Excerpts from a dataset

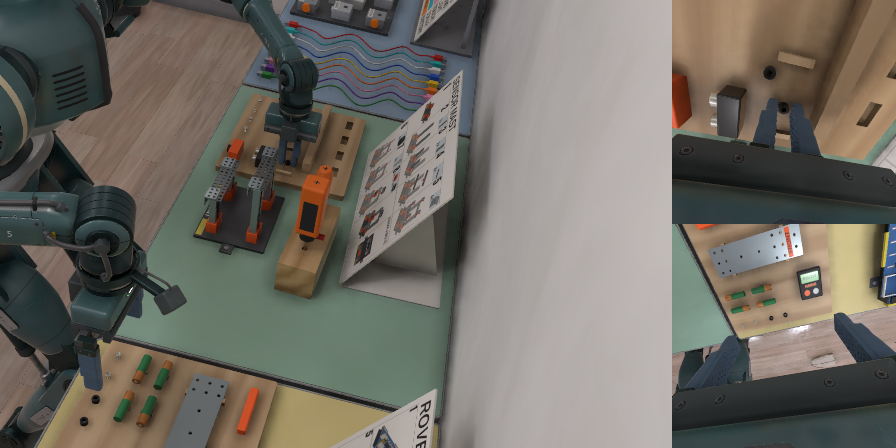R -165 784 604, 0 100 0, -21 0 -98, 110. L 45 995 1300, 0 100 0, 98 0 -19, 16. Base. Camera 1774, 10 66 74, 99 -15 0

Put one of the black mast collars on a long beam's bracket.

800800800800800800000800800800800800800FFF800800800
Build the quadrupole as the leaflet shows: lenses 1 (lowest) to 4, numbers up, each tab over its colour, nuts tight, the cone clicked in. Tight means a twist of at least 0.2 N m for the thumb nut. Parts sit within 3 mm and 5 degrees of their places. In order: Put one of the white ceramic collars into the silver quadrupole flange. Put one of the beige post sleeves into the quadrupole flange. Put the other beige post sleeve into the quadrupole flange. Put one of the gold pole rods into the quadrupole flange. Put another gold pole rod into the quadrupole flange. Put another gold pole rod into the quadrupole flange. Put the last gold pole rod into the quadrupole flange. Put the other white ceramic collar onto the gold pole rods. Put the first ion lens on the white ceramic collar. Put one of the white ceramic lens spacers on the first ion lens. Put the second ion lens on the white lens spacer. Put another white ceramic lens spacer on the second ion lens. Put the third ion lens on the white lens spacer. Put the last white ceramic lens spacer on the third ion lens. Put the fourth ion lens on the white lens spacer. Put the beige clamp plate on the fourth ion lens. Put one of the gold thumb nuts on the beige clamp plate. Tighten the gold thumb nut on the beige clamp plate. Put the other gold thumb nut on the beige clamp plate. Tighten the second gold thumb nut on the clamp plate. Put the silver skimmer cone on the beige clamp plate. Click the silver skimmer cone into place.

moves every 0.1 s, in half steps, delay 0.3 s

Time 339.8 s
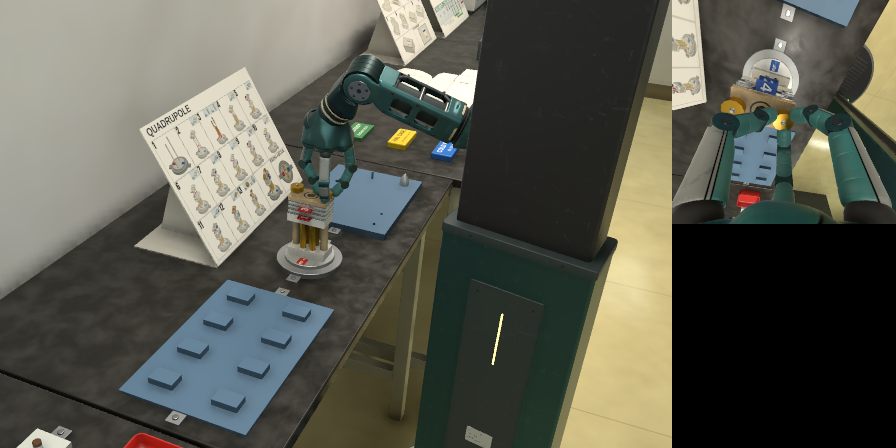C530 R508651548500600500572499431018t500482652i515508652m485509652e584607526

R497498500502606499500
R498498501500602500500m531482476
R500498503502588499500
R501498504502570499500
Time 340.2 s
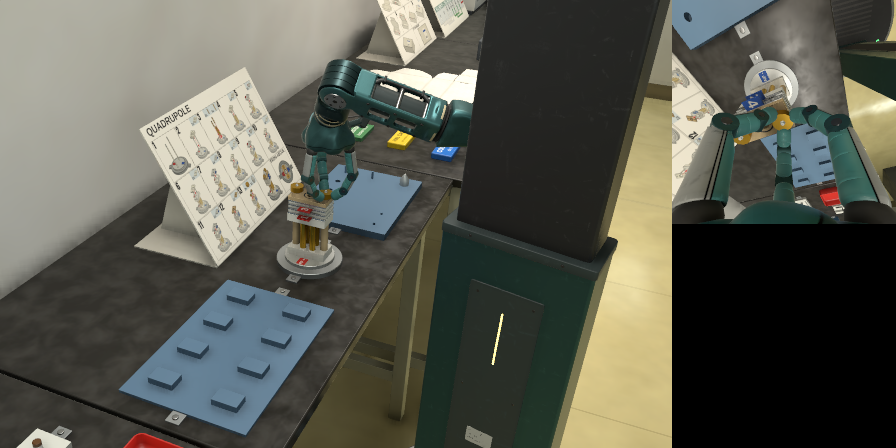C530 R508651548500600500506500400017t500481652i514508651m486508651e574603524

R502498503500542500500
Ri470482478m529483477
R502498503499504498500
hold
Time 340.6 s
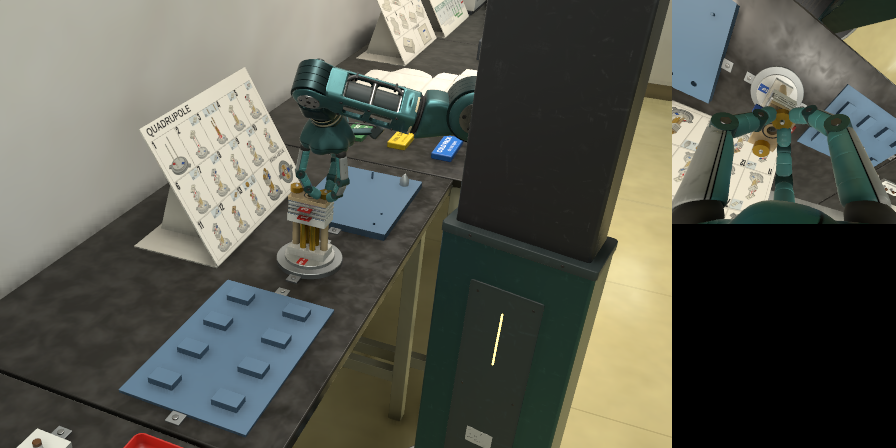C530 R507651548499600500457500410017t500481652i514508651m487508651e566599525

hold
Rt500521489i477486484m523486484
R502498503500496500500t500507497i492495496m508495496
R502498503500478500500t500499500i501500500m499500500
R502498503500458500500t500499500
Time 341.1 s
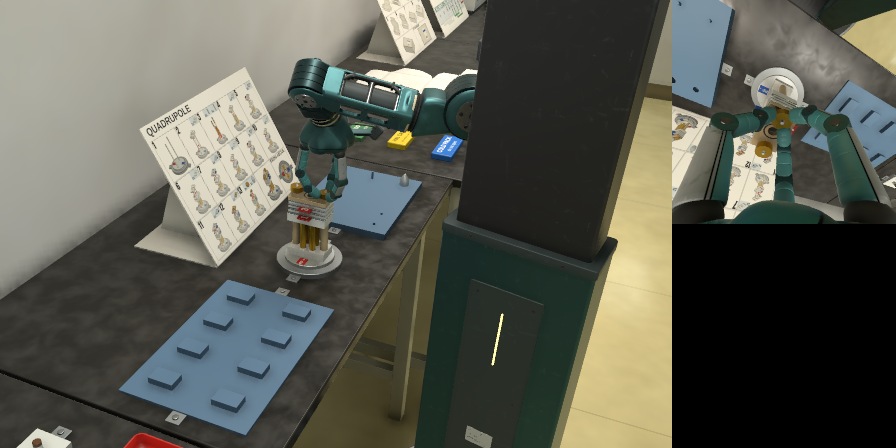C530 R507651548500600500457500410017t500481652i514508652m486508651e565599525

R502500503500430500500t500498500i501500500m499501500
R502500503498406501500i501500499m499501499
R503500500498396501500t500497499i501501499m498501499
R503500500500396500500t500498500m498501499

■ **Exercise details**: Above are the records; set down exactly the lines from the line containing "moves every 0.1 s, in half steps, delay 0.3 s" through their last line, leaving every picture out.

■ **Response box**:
moves every 0.1 s, in half steps, delay 0.3 s

Time 339.8 s
C530 R508651548500600500572499431018t500482652i515508652m485509652e584607526

R497498500502606499500
R498498501500602500500m531482476
R500498503502588499500
R501498504502570499500
Time 340.2 s
C530 R508651548500600500506500400017t500481652i514508651m486508651e574603524

R502498503500542500500
Ri470482478m529483477
R502498503499504498500
hold
Time 340.6 s
C530 R507651548499600500457500410017t500481652i514508651m487508651e566599525

hold
Rt500521489i477486484m523486484
R502498503500496500500t500507497i492495496m508495496
R502498503500478500500t500499500i501500500m499500500
R502498503500458500500t500499500
Time 341.1 s
C530 R507651548500600500457500410017t500481652i514508652m486508651e565599525

R502500503500430500500t500498500i501500500m499501500
R502500503498406501500i501500499m499501499
R503500500498396501500t500497499i501501499m498501499
R503500500500396500500t500498500m498501499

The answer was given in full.